Money Worries Interview with KKOH Radio Reno, NV
CreditCards.com Senior Industry Analyst Matt Schulz spoke on Tuesday, June 30, 2015, with Ross Mitchell and Monica Jaye of KKOH Radio Reno, NV about the results of the June 2015 Money Worries survey. The interview and transcript are below.
Ross Mitchell: So what do you lose sleep over? Well, 62% of Americans lose sleep over one particular concern. What do you think it is?
Monica Jaye: Money?
Mitchell: You’re right.
Jaye: Really? Wow.
Mitchell: Yep, the majority of Americans lose sleep worrying about money. 62%, financial problems including worrying about how to pay for retirement and education.
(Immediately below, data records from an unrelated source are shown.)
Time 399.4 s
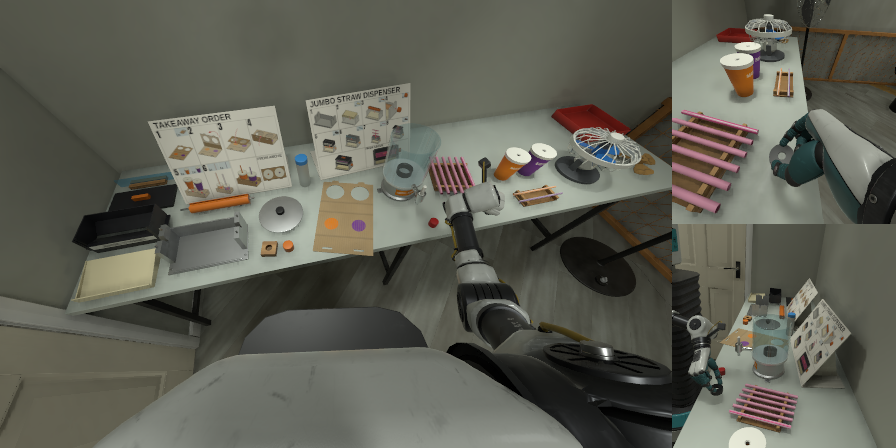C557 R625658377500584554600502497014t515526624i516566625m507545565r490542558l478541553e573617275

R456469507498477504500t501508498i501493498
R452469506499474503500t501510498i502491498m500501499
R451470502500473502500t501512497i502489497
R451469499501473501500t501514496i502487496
It’s a new survey from CreditCards.com.
Jaye: I stopped a long time ago worrying about the education.
Mitchell: Well, the results show that the most common money worry was the cost of retirement with Americans between the ages of 50-64 saying they’re the most concerned about retirement costs. CreditCards.com teamed up with Princeton Survey Research Associates International to compile the data by conducting phone interviews with 1,000 Americans. But for millennials financial nightmares are focused on how to pay for school – which was the only financial worry included in the survey to actually get worse since the Recession. However, that statistic shouldn’t be surprising. After all the national student loan debt is close to a staggering $1.4 trillion when you put it all together.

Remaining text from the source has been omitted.